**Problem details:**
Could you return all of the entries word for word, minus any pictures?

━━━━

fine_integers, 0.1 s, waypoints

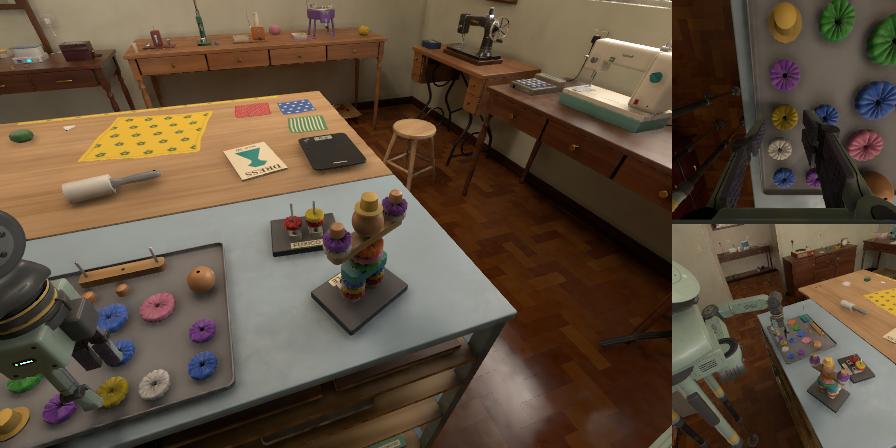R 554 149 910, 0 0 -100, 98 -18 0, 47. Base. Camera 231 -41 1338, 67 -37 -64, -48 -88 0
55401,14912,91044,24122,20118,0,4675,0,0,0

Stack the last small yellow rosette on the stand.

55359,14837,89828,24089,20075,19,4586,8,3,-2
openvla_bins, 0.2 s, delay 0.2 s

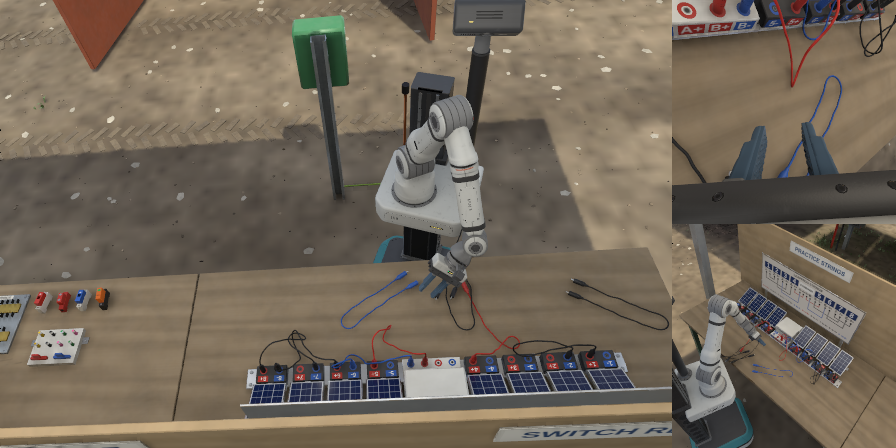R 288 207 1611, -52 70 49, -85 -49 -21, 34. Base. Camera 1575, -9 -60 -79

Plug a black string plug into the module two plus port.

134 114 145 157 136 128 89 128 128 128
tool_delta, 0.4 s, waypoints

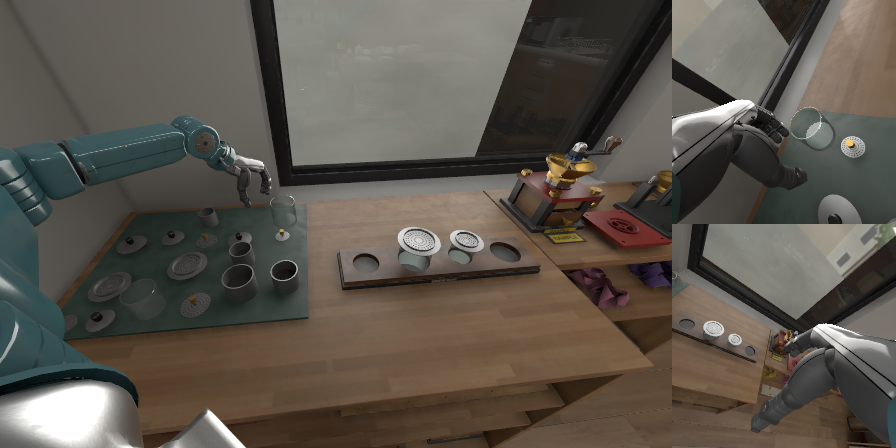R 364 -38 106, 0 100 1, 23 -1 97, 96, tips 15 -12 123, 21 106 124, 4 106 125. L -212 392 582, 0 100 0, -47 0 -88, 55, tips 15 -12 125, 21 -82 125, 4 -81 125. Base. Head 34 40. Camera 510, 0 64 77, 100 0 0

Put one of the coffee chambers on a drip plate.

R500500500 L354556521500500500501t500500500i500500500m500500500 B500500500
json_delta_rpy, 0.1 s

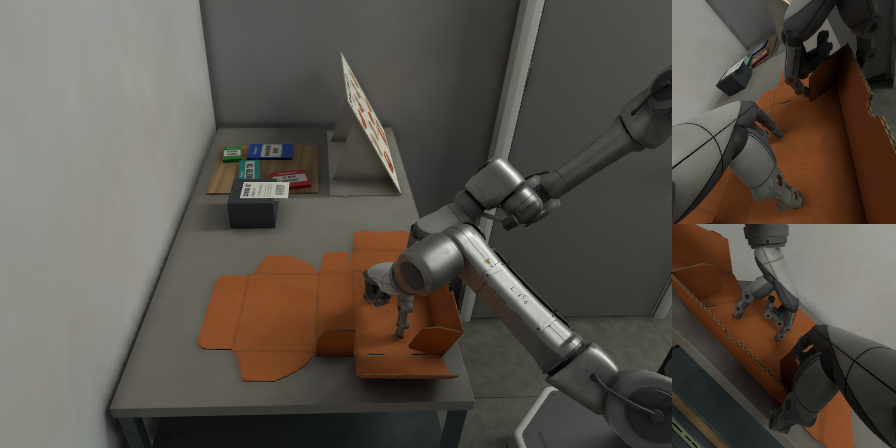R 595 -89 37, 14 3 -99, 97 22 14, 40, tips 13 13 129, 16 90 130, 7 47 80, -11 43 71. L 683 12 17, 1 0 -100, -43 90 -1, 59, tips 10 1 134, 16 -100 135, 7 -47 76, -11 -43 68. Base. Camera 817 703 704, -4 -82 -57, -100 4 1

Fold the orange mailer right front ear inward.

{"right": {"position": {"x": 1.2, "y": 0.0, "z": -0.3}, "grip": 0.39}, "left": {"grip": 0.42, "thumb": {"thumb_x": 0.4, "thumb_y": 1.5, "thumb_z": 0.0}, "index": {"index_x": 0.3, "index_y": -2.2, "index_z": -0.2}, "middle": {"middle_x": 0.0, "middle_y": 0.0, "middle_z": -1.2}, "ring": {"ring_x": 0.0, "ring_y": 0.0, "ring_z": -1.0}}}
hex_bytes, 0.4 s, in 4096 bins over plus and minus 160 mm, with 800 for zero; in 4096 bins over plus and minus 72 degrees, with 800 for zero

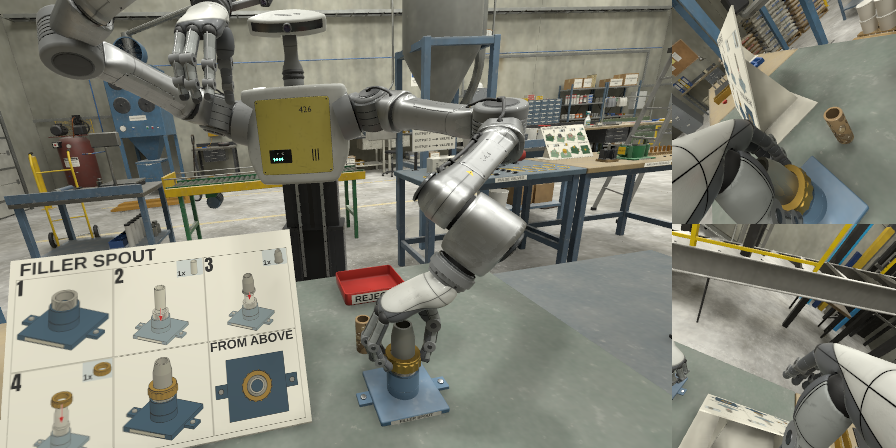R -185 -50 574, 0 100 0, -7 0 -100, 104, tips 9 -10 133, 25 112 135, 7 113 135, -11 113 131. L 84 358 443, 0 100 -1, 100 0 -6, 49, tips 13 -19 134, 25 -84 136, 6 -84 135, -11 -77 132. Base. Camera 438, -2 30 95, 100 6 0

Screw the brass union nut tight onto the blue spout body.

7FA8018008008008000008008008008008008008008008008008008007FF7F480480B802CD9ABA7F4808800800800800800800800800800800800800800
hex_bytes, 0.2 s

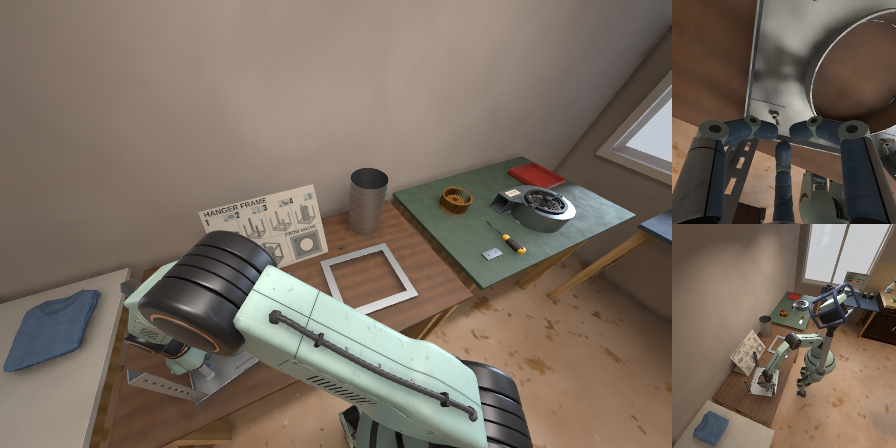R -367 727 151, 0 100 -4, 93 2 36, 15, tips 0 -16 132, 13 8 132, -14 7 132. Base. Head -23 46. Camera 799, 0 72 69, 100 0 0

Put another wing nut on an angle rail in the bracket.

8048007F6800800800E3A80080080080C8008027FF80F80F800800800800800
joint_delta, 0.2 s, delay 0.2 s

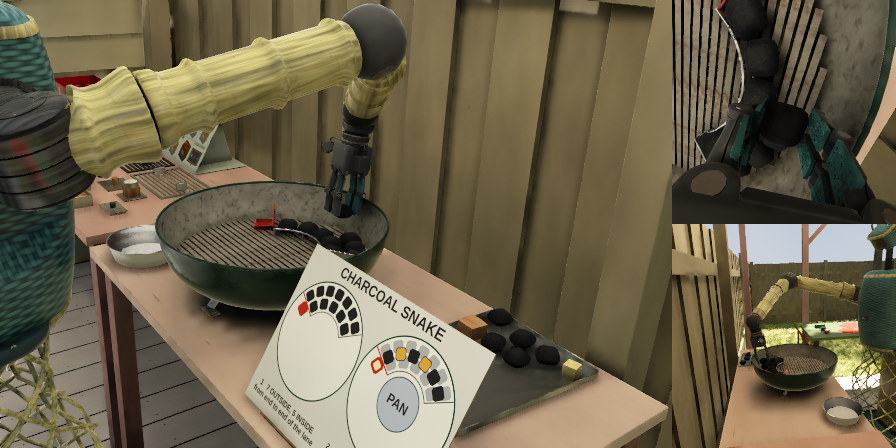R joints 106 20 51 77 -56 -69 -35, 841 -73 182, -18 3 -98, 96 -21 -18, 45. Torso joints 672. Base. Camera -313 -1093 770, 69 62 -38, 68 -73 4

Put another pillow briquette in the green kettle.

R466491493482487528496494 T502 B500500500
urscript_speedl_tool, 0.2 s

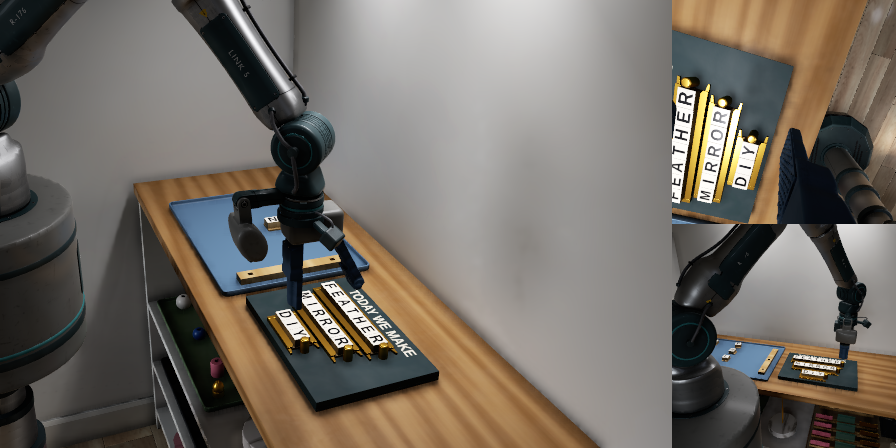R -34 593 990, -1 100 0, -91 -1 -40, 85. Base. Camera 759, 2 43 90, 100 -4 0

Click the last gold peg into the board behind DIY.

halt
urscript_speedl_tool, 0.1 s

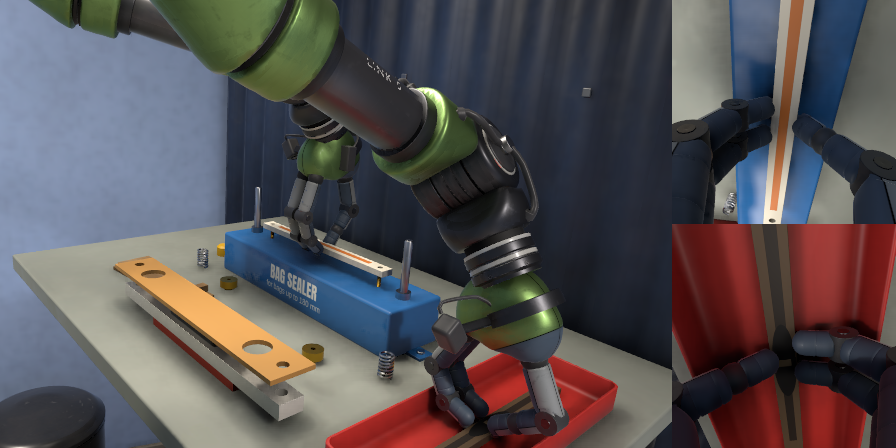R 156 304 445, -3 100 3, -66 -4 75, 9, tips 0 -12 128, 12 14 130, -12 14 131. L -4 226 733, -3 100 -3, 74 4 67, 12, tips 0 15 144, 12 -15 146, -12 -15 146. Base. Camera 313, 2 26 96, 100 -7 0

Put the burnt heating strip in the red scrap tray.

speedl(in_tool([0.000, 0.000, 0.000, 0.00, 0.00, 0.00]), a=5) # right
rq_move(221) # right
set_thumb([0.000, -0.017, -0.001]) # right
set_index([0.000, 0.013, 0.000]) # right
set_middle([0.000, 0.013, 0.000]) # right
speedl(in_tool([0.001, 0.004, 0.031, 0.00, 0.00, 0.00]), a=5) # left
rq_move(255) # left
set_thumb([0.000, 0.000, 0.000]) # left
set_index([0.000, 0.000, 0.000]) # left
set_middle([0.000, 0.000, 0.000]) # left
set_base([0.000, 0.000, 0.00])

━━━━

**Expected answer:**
fine_integers, 0.1 s, waypoints

R 554 149 910, 0 0 -100, 98 -18 0, 47. Base. Camera 231 -41 1338, 67 -37 -64, -48 -88 0
55401,14912,91044,24122,20118,0,4675,0,0,0

Stack the last small yellow rosette on the stand.

55359,14837,89828,24089,20075,19,4586,8,3,-2
openvla_bins, 0.2 s, delay 0.2 s

R 288 207 1611, -52 70 49, -85 -49 -21, 34. Base. Camera 1575, -9 -60 -79

Plug a black string plug into the module two plus port.

134 114 145 157 136 128 89 128 128 128
tool_delta, 0.4 s, waypoints

R 364 -38 106, 0 100 1, 23 -1 97, 96, tips 15 -12 123, 21 106 124, 4 106 125. L -212 392 582, 0 100 0, -47 0 -88, 55, tips 15 -12 125, 21 -82 125, 4 -81 125. Base. Head 34 40. Camera 510, 0 64 77, 100 0 0

Put one of the coffee chambers on a drip plate.

R500500500 L354556521500500500501t500500500i500500500m500500500 B500500500
json_delta_rpy, 0.1 s

R 595 -89 37, 14 3 -99, 97 22 14, 40, tips 13 13 129, 16 90 130, 7 47 80, -11 43 71. L 683 12 17, 1 0 -100, -43 90 -1, 59, tips 10 1 134, 16 -100 135, 7 -47 76, -11 -43 68. Base. Camera 817 703 704, -4 -82 -57, -100 4 1

Fold the orange mailer right front ear inward.

{"right": {"position": {"x": 1.2, "y": 0.0, "z": -0.3}, "grip": 0.39}, "left": {"grip": 0.42, "thumb": {"thumb_x": 0.4, "thumb_y": 1.5, "thumb_z": 0.0}, "index": {"index_x": 0.3, "index_y": -2.2, "index_z": -0.2}, "middle": {"middle_x": 0.0, "middle_y": 0.0, "middle_z": -1.2}, "ring": {"ring_x": 0.0, "ring_y": 0.0, "ring_z": -1.0}}}
hex_bytes, 0.4 s, in 4096 bins over plus and minus 160 mm, with 800 for zero; in 4096 bins over plus and minus 72 degrees, with 800 for zero

R -185 -50 574, 0 100 0, -7 0 -100, 104, tips 9 -10 133, 25 112 135, 7 113 135, -11 113 131. L 84 358 443, 0 100 -1, 100 0 -6, 49, tips 13 -19 134, 25 -84 136, 6 -84 135, -11 -77 132. Base. Camera 438, -2 30 95, 100 6 0

Screw the brass union nut tight onto the blue spout body.

7FA8018008008008000008008008008008008008008008008008008007FF7F480480B802CD9ABA7F4808800800800800800800800800800800800800800
hex_bytes, 0.2 s

R -367 727 151, 0 100 -4, 93 2 36, 15, tips 0 -16 132, 13 8 132, -14 7 132. Base. Head -23 46. Camera 799, 0 72 69, 100 0 0

Put another wing nut on an angle rail in the bracket.

8048007F6800800800E3A80080080080C8008027FF80F80F800800800800800
joint_delta, 0.2 s, delay 0.2 s

R joints 106 20 51 77 -56 -69 -35, 841 -73 182, -18 3 -98, 96 -21 -18, 45. Torso joints 672. Base. Camera -313 -1093 770, 69 62 -38, 68 -73 4

Put another pillow briquette in the green kettle.

R466491493482487528496494 T502 B500500500
urscript_speedl_tool, 0.2 s

R -34 593 990, -1 100 0, -91 -1 -40, 85. Base. Camera 759, 2 43 90, 100 -4 0

Click the last gold peg into the board behind DIY.

halt
urscript_speedl_tool, 0.1 s

R 156 304 445, -3 100 3, -66 -4 75, 9, tips 0 -12 128, 12 14 130, -12 14 131. L -4 226 733, -3 100 -3, 74 4 67, 12, tips 0 15 144, 12 -15 146, -12 -15 146. Base. Camera 313, 2 26 96, 100 -7 0

Put the burnt heating strip in the red scrap tray.

speedl(in_tool([0.000, 0.000, 0.000, 0.00, 0.00, 0.00]), a=5) # right
rq_move(221) # right
set_thumb([0.000, -0.017, -0.001]) # right
set_index([0.000, 0.013, 0.000]) # right
set_middle([0.000, 0.013, 0.000]) # right
speedl(in_tool([0.001, 0.004, 0.031, 0.00, 0.00, 0.00]), a=5) # left
rq_move(255) # left
set_thumb([0.000, 0.000, 0.000]) # left
set_index([0.000, 0.000, 0.000]) # left
set_middle([0.000, 0.000, 0.000]) # left
set_base([0.000, 0.000, 0.00])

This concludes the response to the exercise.